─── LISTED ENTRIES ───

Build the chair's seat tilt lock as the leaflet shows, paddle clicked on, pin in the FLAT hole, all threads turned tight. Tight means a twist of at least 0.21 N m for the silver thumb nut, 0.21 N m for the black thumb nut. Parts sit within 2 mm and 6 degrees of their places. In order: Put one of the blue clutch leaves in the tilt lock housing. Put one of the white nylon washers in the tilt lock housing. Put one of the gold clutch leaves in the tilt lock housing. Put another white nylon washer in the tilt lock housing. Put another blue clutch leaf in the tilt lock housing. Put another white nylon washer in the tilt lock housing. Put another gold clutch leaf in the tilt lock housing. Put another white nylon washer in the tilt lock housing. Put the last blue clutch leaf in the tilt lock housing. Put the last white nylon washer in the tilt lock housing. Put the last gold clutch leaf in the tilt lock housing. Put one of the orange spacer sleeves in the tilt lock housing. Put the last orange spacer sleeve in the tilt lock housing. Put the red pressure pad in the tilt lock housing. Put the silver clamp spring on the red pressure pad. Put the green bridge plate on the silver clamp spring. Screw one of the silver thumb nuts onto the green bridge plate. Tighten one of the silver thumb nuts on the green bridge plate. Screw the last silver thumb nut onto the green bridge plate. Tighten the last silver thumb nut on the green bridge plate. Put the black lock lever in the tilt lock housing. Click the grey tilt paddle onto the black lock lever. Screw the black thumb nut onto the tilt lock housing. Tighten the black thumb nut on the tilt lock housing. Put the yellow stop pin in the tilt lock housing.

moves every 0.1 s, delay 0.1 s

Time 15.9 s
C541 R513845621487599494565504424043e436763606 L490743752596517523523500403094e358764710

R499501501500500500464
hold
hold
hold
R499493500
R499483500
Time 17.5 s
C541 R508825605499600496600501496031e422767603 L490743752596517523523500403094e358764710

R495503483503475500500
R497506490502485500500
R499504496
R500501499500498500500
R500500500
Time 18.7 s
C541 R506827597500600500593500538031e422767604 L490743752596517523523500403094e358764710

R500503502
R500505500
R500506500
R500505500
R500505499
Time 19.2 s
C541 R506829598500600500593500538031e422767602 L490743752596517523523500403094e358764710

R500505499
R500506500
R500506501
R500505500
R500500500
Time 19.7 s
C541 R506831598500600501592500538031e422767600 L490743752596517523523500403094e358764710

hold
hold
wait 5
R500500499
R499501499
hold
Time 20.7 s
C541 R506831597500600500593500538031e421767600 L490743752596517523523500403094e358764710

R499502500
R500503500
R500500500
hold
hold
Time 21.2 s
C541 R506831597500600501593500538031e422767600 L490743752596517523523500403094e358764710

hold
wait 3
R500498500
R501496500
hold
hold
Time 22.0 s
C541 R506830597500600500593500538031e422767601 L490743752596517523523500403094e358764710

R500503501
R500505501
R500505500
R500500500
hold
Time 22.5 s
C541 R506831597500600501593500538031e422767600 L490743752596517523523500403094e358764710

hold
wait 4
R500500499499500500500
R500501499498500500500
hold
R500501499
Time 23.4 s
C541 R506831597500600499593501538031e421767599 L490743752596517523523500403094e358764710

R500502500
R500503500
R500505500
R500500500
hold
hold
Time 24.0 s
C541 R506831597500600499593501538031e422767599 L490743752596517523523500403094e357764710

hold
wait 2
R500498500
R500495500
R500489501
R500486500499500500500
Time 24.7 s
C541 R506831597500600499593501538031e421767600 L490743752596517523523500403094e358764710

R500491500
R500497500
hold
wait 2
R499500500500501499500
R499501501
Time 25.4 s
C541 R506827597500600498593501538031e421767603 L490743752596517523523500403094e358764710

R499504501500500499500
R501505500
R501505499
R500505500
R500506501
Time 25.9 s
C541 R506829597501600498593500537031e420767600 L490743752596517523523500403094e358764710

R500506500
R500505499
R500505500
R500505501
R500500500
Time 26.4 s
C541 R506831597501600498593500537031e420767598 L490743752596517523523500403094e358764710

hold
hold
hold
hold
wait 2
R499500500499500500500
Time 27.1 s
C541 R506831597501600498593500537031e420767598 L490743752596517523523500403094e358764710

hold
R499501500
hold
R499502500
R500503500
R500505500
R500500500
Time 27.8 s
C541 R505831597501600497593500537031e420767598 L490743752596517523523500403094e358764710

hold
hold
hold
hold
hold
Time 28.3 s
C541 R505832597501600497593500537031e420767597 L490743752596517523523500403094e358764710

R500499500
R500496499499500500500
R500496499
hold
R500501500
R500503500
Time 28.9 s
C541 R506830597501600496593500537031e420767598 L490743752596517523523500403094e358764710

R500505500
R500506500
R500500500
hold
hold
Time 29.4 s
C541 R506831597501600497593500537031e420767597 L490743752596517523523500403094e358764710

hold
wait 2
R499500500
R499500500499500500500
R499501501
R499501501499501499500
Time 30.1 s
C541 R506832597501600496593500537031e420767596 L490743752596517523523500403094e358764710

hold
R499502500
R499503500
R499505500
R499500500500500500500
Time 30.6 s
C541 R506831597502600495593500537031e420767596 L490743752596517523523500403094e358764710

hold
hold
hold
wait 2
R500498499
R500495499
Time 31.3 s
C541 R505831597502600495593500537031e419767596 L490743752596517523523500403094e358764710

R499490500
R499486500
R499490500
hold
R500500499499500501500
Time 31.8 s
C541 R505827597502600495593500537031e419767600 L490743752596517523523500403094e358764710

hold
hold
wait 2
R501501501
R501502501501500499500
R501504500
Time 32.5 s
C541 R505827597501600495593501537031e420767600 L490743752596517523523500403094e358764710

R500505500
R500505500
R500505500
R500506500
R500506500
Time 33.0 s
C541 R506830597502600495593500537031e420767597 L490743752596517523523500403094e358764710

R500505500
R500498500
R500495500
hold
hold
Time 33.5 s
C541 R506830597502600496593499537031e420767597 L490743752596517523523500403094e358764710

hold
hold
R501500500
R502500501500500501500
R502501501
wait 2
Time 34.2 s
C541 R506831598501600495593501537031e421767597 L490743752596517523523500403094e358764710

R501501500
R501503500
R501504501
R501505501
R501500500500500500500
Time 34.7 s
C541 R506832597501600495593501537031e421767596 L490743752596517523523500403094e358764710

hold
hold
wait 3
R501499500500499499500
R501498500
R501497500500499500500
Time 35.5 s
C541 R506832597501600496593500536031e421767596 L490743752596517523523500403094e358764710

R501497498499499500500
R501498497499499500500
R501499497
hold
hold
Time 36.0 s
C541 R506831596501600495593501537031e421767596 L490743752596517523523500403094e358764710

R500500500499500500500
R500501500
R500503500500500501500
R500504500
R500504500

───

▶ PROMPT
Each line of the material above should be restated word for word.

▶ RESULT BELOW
Build the chair's seat tilt lock as the leaflet shows, paddle clicked on, pin in the FLAT hole, all threads turned tight. Tight means a twist of at least 0.21 N m for the silver thumb nut, 0.21 N m for the black thumb nut. Parts sit within 2 mm and 6 degrees of their places. In order: Put one of the blue clutch leaves in the tilt lock housing. Put one of the white nylon washers in the tilt lock housing. Put one of the gold clutch leaves in the tilt lock housing. Put another white nylon washer in the tilt lock housing. Put another blue clutch leaf in the tilt lock housing. Put another white nylon washer in the tilt lock housing. Put another gold clutch leaf in the tilt lock housing. Put another white nylon washer in the tilt lock housing. Put the last blue clutch leaf in the tilt lock housing. Put the last white nylon washer in the tilt lock housing. Put the last gold clutch leaf in the tilt lock housing. Put one of the orange spacer sleeves in the tilt lock housing. Put the last orange spacer sleeve in the tilt lock housing. Put the red pressure pad in the tilt lock housing. Put the silver clamp spring on the red pressure pad. Put the green bridge plate on the silver clamp spring. Screw one of the silver thumb nuts onto the green bridge plate. Tighten one of the silver thumb nuts on the green bridge plate. Screw the last silver thumb nut onto the green bridge plate. Tighten the last silver thumb nut on the green bridge plate. Put the black lock lever in the tilt lock housing. Click the grey tilt paddle onto the black lock lever. Screw the black thumb nut onto the tilt lock housing. Tighten the black thumb nut on the tilt lock housing. Put the yellow stop pin in the tilt lock housing.

moves every 0.1 s, delay 0.1 s

Time 15.9 s
C541 R513845621487599494565504424043e436763606 L490743752596517523523500403094e358764710

R499501501500500500464
hold
hold
hold
R499493500
R499483500
Time 17.5 s
C541 R508825605499600496600501496031e422767603 L490743752596517523523500403094e358764710

R495503483503475500500
R497506490502485500500
R499504496
R500501499500498500500
R500500500
Time 18.7 s
C541 R506827597500600500593500538031e422767604 L490743752596517523523500403094e358764710

R500503502
R500505500
R500506500
R500505500
R500505499
Time 19.2 s
C541 R506829598500600500593500538031e422767602 L490743752596517523523500403094e358764710

R500505499
R500506500
R500506501
R500505500
R500500500
Time 19.7 s
C541 R506831598500600501592500538031e422767600 L490743752596517523523500403094e358764710

hold
hold
wait 5
R500500499
R499501499
hold
Time 20.7 s
C541 R506831597500600500593500538031e421767600 L490743752596517523523500403094e358764710

R499502500
R500503500
R500500500
hold
hold
Time 21.2 s
C541 R506831597500600501593500538031e422767600 L490743752596517523523500403094e358764710

hold
wait 3
R500498500
R501496500
hold
hold
Time 22.0 s
C541 R506830597500600500593500538031e422767601 L490743752596517523523500403094e358764710

R500503501
R500505501
R500505500
R500500500
hold
Time 22.5 s
C541 R506831597500600501593500538031e422767600 L490743752596517523523500403094e358764710

hold
wait 4
R500500499499500500500
R500501499498500500500
hold
R500501499
Time 23.4 s
C541 R506831597500600499593501538031e421767599 L490743752596517523523500403094e358764710

R500502500
R500503500
R500505500
R500500500
hold
hold
Time 24.0 s
C541 R506831597500600499593501538031e422767599 L490743752596517523523500403094e357764710

hold
wait 2
R500498500
R500495500
R500489501
R500486500499500500500
Time 24.7 s
C541 R506831597500600499593501538031e421767600 L490743752596517523523500403094e358764710

R500491500
R500497500
hold
wait 2
R499500500500501499500
R499501501
Time 25.4 s
C541 R506827597500600498593501538031e421767603 L490743752596517523523500403094e358764710

R499504501500500499500
R501505500
R501505499
R500505500
R500506501
Time 25.9 s
C541 R506829597501600498593500537031e420767600 L490743752596517523523500403094e358764710

R500506500
R500505499
R500505500
R500505501
R500500500
Time 26.4 s
C541 R506831597501600498593500537031e420767598 L490743752596517523523500403094e358764710

hold
hold
hold
hold
wait 2
R499500500499500500500
Time 27.1 s
C541 R506831597501600498593500537031e420767598 L490743752596517523523500403094e358764710

hold
R499501500
hold
R499502500
R500503500
R500505500
R500500500
Time 27.8 s
C541 R505831597501600497593500537031e420767598 L490743752596517523523500403094e358764710

hold
hold
hold
hold
hold
Time 28.3 s
C541 R505832597501600497593500537031e420767597 L490743752596517523523500403094e358764710

R500499500
R500496499499500500500
R500496499
hold
R500501500
R500503500
Time 28.9 s
C541 R506830597501600496593500537031e420767598 L490743752596517523523500403094e358764710

R500505500
R500506500
R500500500
hold
hold
Time 29.4 s
C541 R506831597501600497593500537031e420767597 L490743752596517523523500403094e358764710

hold
wait 2
R499500500
R499500500499500500500
R499501501
R499501501499501499500
Time 30.1 s
C541 R506832597501600496593500537031e420767596 L490743752596517523523500403094e358764710

hold
R499502500
R499503500
R499505500
R499500500500500500500
Time 30.6 s
C541 R506831597502600495593500537031e420767596 L490743752596517523523500403094e358764710

hold
hold
hold
wait 2
R500498499
R500495499
Time 31.3 s
C541 R505831597502600495593500537031e419767596 L490743752596517523523500403094e358764710

R499490500
R499486500
R499490500
hold
R500500499499500501500
Time 31.8 s
C541 R505827597502600495593500537031e419767600 L490743752596517523523500403094e358764710

hold
hold
wait 2
R501501501
R501502501501500499500
R501504500
Time 32.5 s
C541 R505827597501600495593501537031e420767600 L490743752596517523523500403094e358764710

R500505500
R500505500
R500505500
R500506500
R500506500
Time 33.0 s
C541 R506830597502600495593500537031e420767597 L490743752596517523523500403094e358764710

R500505500
R500498500
R500495500
hold
hold
Time 33.5 s
C541 R506830597502600496593499537031e420767597 L490743752596517523523500403094e358764710

hold
hold
R501500500
R502500501500500501500
R502501501
wait 2
Time 34.2 s
C541 R506831598501600495593501537031e421767597 L490743752596517523523500403094e358764710

R501501500
R501503500
R501504501
R501505501
R501500500500500500500
Time 34.7 s
C541 R506832597501600495593501537031e421767596 L490743752596517523523500403094e358764710

hold
hold
wait 3
R501499500500499499500
R501498500
R501497500500499500500
Time 35.5 s
C541 R506832597501600496593500536031e421767596 L490743752596517523523500403094e358764710

R501497498499499500500
R501498497499499500500
R501499497
hold
hold
Time 36.0 s
C541 R506831596501600495593501537031e421767596 L490743752596517523523500403094e358764710

R500500500499500500500
R500501500
R500503500500500501500
R500504500
R500504500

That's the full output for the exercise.